Dirty data is not as much as a problem for me than human-biased data. Dirty data engineering, like modeling, will soon be largely automated.
Let's say you are predicting store sales. You create a feature that holds the store sales of one year back. The feature works really well and you are happy with your evaluation. But you captured bias: The previous model the store used was "predict today's sales by looking at last year's sales". Store managers fitted their sales tactics to this model (when the model predicted too much sales, the store managers do their best to get rid of the surplus inventory, for instance: by adding discounts or moving the products to a more prominent spot in the store).
So in the end you end up with a model with good evaluation, but you actually have (over)fitted to previous policies/models. You have not created the best possible sales predictor. How to ever find this out, without a costly intimate deep-dive in the data and data generation processes?
>Dirty data engineering, like modeling, will soon be largely automated.
I don't agree. For every modern tech company that collects data that lends itself to automated data cleaning, there's a 40+ year old company that defined what data to be collected in 1990, designed an "automated system" in 1995 and has been shoehorning improvements on that system since then.
At my last job I was given access to a database with 150+ tables with no data dictionary. The person who wrote the load process and ETL (the output was a lot of summaries) had left 10 years before and nobody truly understood how anything actually worked or the downstream dependencies. It took me a week of digging just to find out which of those 150 tables were just temp tables for one of the many queries that executed on that system.
It's going to be a while before somebody figures out how to clean that data automatically, or even find issues in that data. That's the reality of the world of data for many organizations.

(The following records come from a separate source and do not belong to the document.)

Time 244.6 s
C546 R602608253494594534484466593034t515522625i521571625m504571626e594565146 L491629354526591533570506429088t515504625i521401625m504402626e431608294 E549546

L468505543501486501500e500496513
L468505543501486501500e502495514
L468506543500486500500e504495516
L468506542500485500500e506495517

It seems to me you were given three jobs: database admin, data engineer, and data scientist.
When I am talking about automated data cleaning, I am talking more about preprocessing text, dealing with missing variables, discarding duplicates, noisy/uninformative variable and outlier removal, spelling correction, feature interactions and transformations. All of these can be (and are being) largely automated. [1] [2]

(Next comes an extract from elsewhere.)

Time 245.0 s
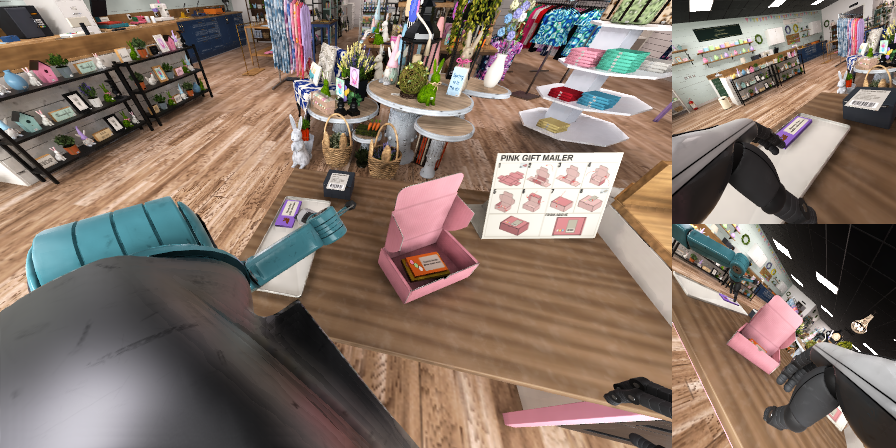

A data lake with 150+ undocumented tables is garbage in-garbage out, both for machines and humans. I'd almost label that as the barrier: "Data not available", not: "Dirty data". While a reality for some companies, such a company really needs a DB admin or data engineer, not try to shoehorn an (expensive) data scientist in these roles.
If I understand you correctly, the way you'd address this is by using counterfactuals. See this course[1] for an overview and this paper[2] which talks about the bias problem in the context of movie recommendations.
Yes, counterfactual inference is relevant to this. But it is not so much about answering "what would have happened if?", but more about control theory and feedback loops: Your model never being a static function, but a node inside a giant recursive net composed of other models and humans.
Another example (this time on the output-end): You build a model to route emails to sets of experts inside an organization. Your proxy loss is multi-class logistic loss on topic classes. You are interested in improving response times (which you can more or less measure in aggregate) and quality of response (which is harder to measure, if at all).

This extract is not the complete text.